Allergies affect sufferers’ moods and feelings

March 21st, 2008 - 12:36 pm ICT by admin  

Washington, March 21 (IANS) Allergies that cause bouts of sneezing, sniffling and watery eyes leave deep emotional scars on a sufferer’s mood and self-perception. ‘Attitudes About Allergies’, a new study, has been based on a phone survey of a thousand each of allergy sufferers and non-sufferers, and 300 physicians.

Some 62 percent allergy sufferers say it affects their mood; 51 percent feel annoyed, 48 percent feel irritable, and 42 percent feel frustrated. Some 22 percent say their allergies make them feel less attractive and 19 percent feel self-conscious.

But the survey found that people view diabetes (81 percent), hypertension or high blood pressure (76 percent) and arthritis (57 percent) as more serious than indoor and outdoor allergies.

Twenty-nine percent of respondents said they view insomnia as more serious than indoor and outdoor allergies.

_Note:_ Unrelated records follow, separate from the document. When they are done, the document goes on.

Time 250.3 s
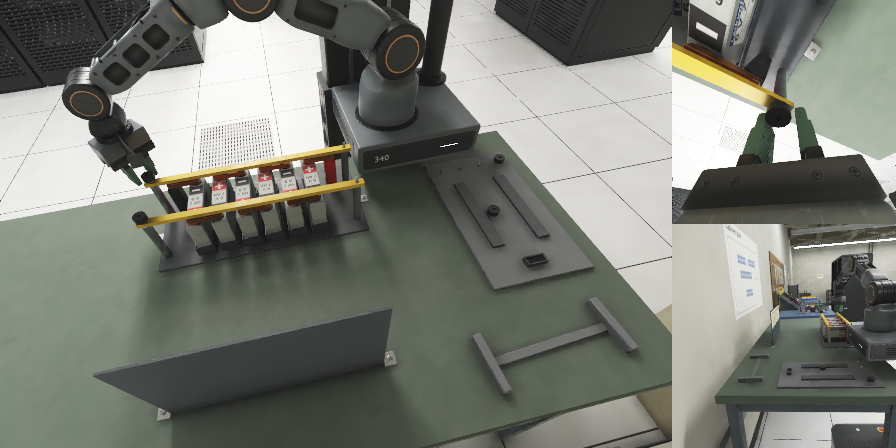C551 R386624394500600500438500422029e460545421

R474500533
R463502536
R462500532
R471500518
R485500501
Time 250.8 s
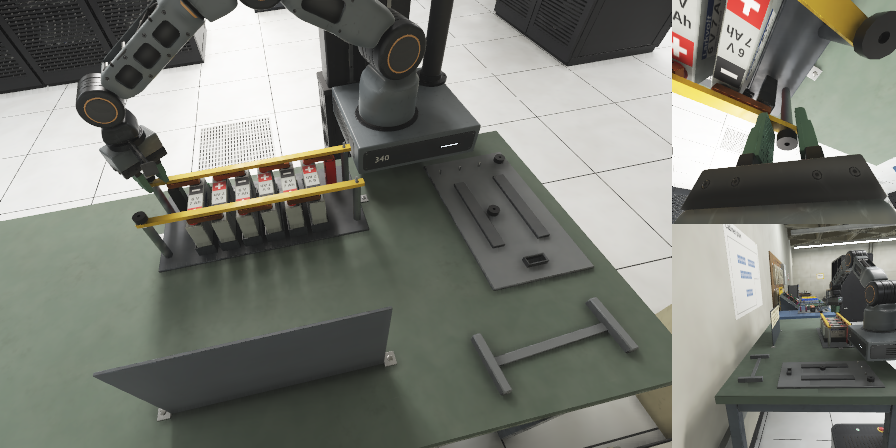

Almost half (48 percent) of allergy sufferers feel their spouse or significant other do not view their allergies to be a serious health condition and that relatives (81 percent), friends (86 percent) and co-workers (78 percent) view their allergies as somewhat serious or not serious.

While the survey found that 78 percent feel sorry for people who have allergies, many believe that allergy sufferers overstate the severity of their symptoms (36 percent) and use them as an excuse to get out of something (30 percent).

But a majority of physicians (84 percent) said in general, patients do not overstate allergy symptoms.